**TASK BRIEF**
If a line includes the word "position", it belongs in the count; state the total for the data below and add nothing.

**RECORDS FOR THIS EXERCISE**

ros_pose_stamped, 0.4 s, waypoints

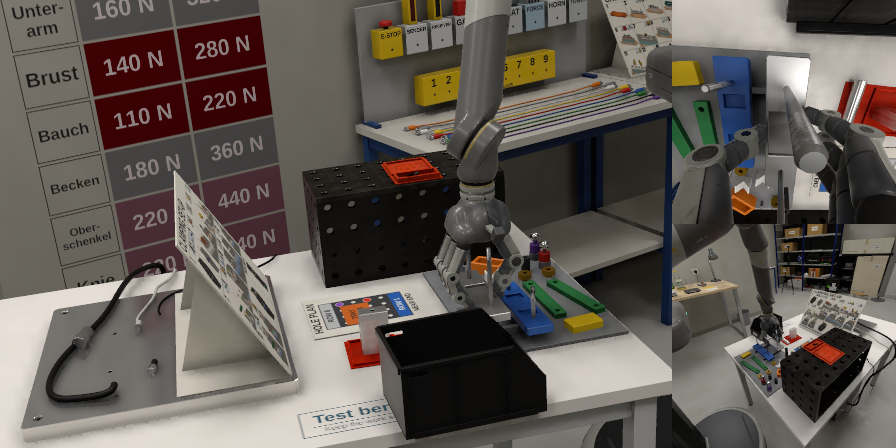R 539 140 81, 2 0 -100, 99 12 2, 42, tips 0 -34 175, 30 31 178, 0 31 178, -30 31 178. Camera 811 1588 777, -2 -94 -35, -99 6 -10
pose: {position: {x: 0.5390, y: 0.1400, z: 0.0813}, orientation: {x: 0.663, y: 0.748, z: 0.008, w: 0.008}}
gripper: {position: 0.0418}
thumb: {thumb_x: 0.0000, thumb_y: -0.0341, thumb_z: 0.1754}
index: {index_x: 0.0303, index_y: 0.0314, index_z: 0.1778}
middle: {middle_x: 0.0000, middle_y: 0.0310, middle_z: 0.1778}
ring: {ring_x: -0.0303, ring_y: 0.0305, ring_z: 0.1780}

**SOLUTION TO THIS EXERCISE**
2